8. As a result of the conduct described above, CyberCare violated Section 17(a) of the Securities Act, Sections 10(b) and 13(a) of the Exchange Act, and Rules 10b-5, 12b-20, and 13a-1 thereunder.

IV.

In view of the foregoing, the Commission deems it appropriate to impose the sanctions agreed to in Respondent CyberCare's Offer.

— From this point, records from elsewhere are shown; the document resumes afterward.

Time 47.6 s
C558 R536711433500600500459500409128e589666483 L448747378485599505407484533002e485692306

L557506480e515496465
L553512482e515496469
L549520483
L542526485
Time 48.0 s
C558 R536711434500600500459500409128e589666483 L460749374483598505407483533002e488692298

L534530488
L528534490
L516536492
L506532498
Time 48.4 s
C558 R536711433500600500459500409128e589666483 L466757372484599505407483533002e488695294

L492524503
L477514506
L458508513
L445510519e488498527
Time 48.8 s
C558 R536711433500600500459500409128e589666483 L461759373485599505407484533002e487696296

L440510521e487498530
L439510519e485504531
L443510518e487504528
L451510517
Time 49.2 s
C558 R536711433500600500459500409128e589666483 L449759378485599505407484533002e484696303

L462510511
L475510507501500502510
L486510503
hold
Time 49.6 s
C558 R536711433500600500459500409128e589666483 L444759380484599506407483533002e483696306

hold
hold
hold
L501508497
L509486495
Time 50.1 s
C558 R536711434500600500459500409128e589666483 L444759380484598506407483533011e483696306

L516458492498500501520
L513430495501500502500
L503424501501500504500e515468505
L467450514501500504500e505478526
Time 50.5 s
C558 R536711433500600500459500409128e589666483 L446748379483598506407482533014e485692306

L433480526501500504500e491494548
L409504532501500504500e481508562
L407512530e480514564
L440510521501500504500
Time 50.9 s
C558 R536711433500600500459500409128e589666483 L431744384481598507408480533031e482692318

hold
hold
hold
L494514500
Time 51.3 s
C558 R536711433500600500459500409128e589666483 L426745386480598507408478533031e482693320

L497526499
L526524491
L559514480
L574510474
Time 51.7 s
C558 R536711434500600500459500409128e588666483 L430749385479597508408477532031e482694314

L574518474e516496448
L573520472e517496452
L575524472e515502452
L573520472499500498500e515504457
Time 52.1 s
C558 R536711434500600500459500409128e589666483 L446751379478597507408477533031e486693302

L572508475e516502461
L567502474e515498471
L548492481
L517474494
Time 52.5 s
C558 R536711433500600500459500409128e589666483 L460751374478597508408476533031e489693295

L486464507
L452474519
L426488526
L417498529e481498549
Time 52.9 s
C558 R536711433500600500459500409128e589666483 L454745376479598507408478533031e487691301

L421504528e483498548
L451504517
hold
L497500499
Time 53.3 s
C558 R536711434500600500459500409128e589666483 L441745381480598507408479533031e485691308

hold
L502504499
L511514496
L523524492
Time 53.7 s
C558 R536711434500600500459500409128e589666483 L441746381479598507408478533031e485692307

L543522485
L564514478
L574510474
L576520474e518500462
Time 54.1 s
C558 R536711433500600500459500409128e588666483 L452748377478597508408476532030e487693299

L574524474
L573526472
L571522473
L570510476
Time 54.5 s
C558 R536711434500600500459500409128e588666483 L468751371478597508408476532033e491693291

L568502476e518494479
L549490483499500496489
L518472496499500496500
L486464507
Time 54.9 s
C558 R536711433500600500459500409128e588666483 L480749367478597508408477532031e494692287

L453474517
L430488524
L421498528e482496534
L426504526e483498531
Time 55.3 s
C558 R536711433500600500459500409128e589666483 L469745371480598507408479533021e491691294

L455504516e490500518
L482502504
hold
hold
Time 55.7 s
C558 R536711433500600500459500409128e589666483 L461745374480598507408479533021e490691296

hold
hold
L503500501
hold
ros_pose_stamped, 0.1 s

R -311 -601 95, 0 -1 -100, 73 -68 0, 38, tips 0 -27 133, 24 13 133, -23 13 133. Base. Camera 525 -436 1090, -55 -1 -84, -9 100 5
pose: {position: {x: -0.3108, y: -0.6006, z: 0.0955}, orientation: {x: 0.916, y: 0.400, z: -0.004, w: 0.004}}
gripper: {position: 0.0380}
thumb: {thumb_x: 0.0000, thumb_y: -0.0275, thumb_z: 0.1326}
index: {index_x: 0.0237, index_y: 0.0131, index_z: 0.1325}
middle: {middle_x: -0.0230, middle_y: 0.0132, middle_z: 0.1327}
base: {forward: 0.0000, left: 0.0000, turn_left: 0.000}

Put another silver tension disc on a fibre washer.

Accordingly, it is hereby ORDERED:

A. Pursuant to Section 8A of the Securities Act and Section 21C of the Exchange Act, that Respondent CyberCare cease and desist from committing or causing any violations and any future violations of Section 17(a) of the Securities Act, and Sections 10(b) and 13(a) of the Exchange Act, and Rules 10b-5, 12b-20, and 13a-1 thereunder.

By the Commission.

Jonathan G. Katz
Secretary

1 The findings herein are made pursuant to Respondent's Offer of Settlement and are not binding on any other person or entity in this or any other proceeding.